Como anotación especial decir que la autora se inspiró en una historia real que le confió a su editor mediante una carta en 1978. Se especuló mucho, debido al cuadro clínico de Victoria en el que se confirmaba su depresión y dos intentos de suicidio, si la escritora había sido víctima de algún tipo de abuso tanto físico como mental. También, al mismo tiempo, se rumorea que todo se basó en la historia que le contó un joven médico que la trató cuando su padre ingresó en el hospital. Se dice que éste le contó cómo él y sus seis hermanos se vieron obligados a un encierro con el objetivo de sostener la estabilidad económica de su propia familia. 
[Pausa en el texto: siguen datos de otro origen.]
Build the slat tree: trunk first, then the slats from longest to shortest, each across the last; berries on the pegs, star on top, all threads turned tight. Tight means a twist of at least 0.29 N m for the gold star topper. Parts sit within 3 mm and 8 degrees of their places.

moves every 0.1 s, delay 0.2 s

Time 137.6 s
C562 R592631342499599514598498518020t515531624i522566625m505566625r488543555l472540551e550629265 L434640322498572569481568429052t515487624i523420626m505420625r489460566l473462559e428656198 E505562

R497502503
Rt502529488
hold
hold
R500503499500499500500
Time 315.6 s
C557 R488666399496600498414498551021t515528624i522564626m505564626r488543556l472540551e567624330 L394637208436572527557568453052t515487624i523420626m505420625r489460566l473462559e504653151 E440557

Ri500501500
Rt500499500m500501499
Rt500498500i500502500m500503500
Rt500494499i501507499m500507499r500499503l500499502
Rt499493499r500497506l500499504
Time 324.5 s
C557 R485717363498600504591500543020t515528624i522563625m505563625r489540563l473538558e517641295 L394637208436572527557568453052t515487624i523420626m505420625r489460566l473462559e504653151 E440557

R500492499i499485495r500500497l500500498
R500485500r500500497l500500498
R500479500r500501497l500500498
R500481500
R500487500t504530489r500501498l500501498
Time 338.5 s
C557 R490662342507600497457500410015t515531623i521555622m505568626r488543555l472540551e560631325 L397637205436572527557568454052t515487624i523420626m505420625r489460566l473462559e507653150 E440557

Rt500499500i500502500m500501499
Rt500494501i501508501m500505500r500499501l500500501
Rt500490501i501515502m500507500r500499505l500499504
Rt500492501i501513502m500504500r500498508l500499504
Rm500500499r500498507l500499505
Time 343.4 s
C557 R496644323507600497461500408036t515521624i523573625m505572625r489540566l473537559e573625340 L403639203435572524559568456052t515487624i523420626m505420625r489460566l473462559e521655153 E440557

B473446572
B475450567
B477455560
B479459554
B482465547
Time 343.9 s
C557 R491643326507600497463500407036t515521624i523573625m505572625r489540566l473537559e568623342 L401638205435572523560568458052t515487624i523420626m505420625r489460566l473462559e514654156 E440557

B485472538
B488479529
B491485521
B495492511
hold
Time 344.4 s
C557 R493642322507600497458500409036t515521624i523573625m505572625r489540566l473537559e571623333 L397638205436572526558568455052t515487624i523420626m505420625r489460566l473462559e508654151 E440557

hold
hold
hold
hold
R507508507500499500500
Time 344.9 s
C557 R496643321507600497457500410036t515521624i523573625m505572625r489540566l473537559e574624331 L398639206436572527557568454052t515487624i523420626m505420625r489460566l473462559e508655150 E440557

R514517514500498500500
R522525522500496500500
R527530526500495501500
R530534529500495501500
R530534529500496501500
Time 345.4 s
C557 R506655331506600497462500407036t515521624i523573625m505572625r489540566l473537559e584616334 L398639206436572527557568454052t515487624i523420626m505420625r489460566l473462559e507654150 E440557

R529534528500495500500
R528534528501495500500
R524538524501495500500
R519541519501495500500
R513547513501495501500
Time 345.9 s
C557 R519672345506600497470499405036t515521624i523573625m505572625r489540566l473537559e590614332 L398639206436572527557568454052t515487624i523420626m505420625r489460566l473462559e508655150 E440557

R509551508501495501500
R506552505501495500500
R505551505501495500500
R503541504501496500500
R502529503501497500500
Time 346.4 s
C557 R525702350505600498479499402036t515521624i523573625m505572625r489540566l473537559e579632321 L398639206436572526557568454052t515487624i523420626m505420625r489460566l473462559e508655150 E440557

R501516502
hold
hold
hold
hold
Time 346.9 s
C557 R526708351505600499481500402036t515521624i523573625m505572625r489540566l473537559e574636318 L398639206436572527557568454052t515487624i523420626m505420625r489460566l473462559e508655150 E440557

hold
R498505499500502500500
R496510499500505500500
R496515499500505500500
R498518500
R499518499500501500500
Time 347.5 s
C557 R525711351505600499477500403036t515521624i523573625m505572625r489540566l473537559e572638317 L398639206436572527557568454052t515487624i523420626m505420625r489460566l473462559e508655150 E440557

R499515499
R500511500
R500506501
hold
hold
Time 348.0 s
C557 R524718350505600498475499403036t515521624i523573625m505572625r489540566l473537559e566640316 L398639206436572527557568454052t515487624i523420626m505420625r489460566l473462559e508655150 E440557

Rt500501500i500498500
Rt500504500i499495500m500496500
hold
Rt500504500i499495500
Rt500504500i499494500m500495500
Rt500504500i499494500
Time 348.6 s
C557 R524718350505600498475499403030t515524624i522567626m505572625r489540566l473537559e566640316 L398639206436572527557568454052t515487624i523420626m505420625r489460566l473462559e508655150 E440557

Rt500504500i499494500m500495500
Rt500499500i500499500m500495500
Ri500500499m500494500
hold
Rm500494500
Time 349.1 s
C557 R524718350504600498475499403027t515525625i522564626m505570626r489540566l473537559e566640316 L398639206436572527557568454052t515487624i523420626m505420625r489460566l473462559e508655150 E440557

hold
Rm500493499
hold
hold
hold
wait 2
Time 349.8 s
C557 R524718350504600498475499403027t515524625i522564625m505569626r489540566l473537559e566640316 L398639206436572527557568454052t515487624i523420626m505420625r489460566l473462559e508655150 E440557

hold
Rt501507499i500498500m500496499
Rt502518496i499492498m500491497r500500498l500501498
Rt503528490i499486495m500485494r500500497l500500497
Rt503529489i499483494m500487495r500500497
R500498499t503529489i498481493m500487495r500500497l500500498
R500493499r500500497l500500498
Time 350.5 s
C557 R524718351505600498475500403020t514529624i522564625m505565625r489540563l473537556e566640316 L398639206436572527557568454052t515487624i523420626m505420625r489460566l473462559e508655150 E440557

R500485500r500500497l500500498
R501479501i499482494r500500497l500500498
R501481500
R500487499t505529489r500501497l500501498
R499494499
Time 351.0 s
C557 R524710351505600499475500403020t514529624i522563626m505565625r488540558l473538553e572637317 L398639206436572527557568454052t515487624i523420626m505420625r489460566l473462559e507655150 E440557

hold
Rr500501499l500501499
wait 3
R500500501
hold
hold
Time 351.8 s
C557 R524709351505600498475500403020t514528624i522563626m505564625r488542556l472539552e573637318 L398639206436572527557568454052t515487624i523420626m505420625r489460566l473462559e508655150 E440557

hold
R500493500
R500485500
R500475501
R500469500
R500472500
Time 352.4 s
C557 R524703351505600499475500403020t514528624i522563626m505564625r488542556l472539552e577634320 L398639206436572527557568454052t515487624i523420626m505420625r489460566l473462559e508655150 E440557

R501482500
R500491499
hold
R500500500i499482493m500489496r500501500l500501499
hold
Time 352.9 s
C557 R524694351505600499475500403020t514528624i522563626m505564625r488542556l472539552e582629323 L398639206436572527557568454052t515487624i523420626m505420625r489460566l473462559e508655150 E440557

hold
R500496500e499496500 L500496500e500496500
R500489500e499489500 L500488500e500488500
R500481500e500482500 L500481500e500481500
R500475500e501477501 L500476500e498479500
En 2014 el canal de televisión Lifetime de origen estadounidense ofreció una adaptación de la novela iniciando así la siguiente y, al parecer, próspera visión de las novelas de Andrews en la pequeña pantalla.
A pesar de que la filmación ofrece una mejor interpretación y exposición de los hechos que su antecesora, una producción de 1987 de poco gusto que acabó en un suspiro debido a la censura, acaba resultando ineficiente para plasmar finalmente la serie de acontecimientos que angustian al lector pero no al público.

No obstante, ya se sabe que un libro ofrece mucho más que una hora y media de movimiento y sonido. Al fin y al cabo, la imaginación es infinita.



PD: no descarto reseñar sus continuaciones anteriormente mencionadas si me animo.